Antihistamine Could Act As a Remyelinating Agent in Multiple Sclerosis

In a surprisingly fast translation of lab research into discoveries into a treatment with the potential to profit patients, UC San Francisco researchers have effectively finished a Phase II clinical trial demonstrating that an FDA- approved antihistamine nervous sensory system function in patients with chronic multiple sclerosis (MS).

In light of past lab laboratory of the antihistamine compound at UCSF, the specialists said, the medication most likely exerted its impact by repairing damage MS had inflicted on myelin, a protecting membrane that speeds transmission of electrical signals in the nervous system.

Research demonstrates an over-the-counter antihistamine could act as a remyelinating agent in multiple sclerosis. Current treatments for multiple sclerosis (MS) mean to decrease the risk of further inflammation-mediated damage to the myelin sheath, which surrounds neuronal axons.

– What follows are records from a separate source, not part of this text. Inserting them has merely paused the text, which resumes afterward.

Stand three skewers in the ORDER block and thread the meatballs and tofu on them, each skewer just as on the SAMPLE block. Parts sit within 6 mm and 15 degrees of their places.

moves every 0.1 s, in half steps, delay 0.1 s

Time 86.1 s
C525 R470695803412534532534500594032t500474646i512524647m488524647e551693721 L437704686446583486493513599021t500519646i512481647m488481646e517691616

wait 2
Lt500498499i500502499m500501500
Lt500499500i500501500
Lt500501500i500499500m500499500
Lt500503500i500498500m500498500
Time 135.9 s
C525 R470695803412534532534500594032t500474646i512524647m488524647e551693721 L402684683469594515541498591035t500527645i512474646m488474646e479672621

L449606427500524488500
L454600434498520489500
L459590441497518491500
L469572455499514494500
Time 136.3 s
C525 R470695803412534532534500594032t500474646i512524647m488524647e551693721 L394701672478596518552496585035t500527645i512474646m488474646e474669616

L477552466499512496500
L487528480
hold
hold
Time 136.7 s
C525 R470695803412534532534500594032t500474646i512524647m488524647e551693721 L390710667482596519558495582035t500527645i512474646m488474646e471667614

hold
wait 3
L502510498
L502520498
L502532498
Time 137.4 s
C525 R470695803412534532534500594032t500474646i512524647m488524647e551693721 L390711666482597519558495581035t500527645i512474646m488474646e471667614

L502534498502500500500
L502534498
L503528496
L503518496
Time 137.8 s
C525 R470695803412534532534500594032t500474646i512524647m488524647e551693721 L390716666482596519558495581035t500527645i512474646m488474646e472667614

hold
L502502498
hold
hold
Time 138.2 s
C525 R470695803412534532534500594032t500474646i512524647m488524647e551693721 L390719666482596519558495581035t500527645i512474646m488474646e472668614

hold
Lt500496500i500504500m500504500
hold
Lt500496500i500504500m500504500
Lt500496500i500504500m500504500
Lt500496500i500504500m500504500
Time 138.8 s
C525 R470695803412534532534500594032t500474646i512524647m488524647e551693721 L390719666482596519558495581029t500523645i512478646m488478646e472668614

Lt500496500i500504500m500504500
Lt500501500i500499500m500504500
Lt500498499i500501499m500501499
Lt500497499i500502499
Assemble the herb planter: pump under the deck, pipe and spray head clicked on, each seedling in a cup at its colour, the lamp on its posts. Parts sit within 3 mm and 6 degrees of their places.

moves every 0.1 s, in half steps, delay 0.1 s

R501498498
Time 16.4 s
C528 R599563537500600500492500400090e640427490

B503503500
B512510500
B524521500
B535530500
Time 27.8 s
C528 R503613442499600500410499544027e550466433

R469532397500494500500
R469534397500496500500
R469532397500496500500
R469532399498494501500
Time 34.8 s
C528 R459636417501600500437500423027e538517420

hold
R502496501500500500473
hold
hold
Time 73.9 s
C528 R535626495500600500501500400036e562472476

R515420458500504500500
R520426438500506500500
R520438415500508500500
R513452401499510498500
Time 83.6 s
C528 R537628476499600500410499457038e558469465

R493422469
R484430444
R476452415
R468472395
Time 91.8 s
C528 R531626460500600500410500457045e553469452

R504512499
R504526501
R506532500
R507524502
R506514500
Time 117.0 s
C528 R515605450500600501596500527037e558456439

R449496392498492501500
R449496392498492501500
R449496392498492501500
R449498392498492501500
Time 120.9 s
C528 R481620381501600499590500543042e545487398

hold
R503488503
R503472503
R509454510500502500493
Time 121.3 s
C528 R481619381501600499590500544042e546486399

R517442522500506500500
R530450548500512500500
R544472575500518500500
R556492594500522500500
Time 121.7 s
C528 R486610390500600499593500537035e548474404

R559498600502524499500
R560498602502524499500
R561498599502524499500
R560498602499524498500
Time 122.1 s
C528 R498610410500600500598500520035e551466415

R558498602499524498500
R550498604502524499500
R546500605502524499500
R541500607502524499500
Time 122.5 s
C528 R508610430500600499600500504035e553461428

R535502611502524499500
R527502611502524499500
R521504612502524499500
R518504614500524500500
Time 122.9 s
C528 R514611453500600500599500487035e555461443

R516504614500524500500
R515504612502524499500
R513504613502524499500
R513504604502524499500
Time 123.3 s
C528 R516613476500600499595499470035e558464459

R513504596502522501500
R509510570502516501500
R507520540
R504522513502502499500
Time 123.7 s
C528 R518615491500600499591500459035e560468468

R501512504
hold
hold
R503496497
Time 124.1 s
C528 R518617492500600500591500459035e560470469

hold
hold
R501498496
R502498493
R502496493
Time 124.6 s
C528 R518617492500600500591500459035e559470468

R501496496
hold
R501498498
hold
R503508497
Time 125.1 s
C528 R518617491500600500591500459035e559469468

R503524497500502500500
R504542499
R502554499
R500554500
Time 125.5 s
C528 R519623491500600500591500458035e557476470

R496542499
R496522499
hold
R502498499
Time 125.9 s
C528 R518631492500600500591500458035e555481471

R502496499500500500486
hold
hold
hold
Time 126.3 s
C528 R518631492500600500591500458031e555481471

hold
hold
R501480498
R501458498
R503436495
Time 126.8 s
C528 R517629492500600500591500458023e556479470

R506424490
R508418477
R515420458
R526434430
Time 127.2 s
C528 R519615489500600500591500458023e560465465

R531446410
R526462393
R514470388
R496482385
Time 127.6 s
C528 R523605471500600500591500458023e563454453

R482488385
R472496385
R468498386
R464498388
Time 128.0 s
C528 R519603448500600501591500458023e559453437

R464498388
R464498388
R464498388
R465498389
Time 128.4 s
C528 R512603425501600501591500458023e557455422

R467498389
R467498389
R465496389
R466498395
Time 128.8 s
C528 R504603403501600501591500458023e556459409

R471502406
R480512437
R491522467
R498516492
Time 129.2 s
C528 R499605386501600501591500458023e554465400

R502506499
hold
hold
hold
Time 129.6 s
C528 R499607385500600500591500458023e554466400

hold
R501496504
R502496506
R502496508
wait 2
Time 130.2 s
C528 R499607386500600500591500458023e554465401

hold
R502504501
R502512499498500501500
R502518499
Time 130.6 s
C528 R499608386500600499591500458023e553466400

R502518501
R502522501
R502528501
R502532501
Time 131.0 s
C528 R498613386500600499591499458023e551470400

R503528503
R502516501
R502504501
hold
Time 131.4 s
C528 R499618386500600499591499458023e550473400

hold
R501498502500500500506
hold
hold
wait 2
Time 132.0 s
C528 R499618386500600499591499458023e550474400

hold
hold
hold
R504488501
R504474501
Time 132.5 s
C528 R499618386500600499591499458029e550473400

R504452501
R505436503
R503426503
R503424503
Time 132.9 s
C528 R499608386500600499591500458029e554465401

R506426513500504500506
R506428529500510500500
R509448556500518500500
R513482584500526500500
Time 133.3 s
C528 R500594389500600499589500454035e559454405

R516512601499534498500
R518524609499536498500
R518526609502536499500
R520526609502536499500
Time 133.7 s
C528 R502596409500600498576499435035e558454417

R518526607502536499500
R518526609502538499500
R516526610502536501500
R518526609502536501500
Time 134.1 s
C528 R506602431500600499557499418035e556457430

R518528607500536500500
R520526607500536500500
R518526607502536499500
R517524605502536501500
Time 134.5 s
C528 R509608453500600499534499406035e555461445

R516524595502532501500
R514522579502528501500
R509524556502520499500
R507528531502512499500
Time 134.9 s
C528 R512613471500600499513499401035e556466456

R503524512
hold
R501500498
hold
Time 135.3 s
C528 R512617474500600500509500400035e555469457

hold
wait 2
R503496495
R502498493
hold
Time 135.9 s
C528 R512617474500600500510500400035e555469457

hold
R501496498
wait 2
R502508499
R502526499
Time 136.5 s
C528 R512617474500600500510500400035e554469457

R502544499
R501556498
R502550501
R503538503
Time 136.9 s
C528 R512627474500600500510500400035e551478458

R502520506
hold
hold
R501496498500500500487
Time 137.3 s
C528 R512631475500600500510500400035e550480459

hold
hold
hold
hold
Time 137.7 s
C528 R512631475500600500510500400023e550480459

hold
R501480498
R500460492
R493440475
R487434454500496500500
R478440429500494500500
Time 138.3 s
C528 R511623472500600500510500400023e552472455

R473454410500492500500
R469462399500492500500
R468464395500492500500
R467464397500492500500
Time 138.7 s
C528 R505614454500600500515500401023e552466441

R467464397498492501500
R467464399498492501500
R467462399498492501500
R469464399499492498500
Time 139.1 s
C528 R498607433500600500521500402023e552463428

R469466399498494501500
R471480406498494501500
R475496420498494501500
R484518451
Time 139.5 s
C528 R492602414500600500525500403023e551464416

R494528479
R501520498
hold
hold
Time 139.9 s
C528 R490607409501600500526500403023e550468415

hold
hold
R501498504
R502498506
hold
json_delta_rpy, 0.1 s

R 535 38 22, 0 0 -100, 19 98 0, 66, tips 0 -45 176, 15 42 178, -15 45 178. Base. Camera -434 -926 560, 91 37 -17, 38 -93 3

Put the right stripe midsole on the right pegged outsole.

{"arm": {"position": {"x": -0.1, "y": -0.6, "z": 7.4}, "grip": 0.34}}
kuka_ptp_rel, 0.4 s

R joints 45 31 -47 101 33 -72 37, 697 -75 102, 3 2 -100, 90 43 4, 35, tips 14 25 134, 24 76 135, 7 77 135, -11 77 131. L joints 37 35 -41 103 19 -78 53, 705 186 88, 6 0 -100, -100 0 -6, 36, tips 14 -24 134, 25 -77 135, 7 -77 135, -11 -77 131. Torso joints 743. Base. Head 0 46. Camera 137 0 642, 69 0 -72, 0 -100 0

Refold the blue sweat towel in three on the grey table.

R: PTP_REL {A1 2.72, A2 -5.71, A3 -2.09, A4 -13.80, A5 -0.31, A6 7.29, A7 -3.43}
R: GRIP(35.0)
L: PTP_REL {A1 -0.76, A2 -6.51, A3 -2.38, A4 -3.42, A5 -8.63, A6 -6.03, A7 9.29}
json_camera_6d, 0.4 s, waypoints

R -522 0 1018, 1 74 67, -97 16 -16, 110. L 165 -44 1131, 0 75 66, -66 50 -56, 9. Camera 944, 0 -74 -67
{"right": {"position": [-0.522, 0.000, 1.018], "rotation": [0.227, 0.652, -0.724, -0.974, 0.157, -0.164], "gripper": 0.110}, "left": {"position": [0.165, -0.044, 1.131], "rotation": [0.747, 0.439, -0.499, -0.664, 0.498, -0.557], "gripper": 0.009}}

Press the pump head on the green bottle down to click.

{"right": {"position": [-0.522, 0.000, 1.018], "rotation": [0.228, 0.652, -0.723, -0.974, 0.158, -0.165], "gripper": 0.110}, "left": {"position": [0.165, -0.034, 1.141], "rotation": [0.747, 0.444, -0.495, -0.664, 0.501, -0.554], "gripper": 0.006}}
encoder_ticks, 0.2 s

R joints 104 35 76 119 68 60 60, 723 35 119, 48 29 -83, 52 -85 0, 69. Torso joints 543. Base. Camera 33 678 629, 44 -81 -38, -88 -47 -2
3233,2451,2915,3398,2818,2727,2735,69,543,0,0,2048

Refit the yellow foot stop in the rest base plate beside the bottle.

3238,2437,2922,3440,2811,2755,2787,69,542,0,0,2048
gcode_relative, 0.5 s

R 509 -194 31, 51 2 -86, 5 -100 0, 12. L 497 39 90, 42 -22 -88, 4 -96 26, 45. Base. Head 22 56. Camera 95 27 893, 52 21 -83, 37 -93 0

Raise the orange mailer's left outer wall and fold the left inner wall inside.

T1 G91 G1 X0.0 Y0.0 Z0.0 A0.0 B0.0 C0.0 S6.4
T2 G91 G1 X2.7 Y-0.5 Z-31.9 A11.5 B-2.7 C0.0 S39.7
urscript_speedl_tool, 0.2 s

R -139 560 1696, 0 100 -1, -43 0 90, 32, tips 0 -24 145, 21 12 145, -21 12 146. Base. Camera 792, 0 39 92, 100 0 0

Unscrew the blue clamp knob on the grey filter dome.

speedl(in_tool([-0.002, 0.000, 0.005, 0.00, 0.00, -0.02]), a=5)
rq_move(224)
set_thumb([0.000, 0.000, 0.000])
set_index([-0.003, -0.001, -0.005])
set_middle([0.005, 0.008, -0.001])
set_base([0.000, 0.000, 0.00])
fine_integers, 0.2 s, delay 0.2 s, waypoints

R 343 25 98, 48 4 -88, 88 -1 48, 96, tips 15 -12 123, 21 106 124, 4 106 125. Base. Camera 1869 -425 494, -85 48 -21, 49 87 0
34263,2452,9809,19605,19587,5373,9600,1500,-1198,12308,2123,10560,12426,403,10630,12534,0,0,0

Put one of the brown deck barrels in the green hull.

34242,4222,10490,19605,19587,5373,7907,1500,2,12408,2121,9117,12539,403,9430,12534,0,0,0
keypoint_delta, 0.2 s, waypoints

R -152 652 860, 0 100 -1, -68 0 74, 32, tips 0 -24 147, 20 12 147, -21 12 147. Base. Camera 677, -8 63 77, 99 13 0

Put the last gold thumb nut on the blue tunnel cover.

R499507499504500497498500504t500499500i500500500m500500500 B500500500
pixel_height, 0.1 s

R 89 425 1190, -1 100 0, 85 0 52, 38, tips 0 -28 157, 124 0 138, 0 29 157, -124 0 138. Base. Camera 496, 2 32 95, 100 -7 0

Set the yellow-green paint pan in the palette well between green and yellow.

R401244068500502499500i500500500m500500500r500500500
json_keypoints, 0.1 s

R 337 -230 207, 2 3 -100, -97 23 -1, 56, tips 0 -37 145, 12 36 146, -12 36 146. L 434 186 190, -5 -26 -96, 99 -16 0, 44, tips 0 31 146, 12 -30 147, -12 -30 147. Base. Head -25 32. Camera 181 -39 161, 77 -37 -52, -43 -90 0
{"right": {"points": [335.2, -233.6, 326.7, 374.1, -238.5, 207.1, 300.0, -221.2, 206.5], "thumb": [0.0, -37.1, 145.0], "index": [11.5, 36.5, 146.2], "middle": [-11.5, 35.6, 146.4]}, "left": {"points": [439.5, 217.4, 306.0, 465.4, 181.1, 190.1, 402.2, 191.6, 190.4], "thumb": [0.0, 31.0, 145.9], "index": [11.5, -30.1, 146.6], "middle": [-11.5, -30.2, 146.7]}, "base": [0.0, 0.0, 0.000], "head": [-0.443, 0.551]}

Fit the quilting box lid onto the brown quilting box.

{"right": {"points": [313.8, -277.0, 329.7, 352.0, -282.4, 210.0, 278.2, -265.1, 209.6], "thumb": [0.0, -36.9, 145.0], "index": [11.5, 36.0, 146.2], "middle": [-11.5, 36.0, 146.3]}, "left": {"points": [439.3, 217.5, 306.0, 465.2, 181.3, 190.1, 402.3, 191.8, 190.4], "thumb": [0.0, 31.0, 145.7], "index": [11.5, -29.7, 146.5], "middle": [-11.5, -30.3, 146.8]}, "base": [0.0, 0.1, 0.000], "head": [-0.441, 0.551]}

Preliminary research has demonstrated that clemastine fumarate, an over-the-counter medication at first marketed as an antihistamine, has potential as a remyelinating agent.

Analysts found a significant reduction in visual-evoked potential latency delay (a measure that is some of the time used to confirm a diagnosis of MS) after patients with relapsing MS were treated with clemastine fumarate.

In a crossover research published in The Lancet (online, 10 October 2017), 50 patients with relapsing MS were randomly assigned to clemastine fumarate or placebo for 90 days, before switching treatment for 60 days, notwithstanding their current immunomodulatory treatment.

The group found a significant reduction in visual-evoked potential latency delay (a measure that is once in a while used to confirm a diagnosis of MS) after treatment with clemastine fumarate. The impacts were consistent in the two groups and persisted even after patients switched to placebo.

The results were related to fatigue; however, no serious adverse events were reported. The outcomes are the main evidence of drug-induced myelin repair in a chronic neurodegenerative condition, the group concluded.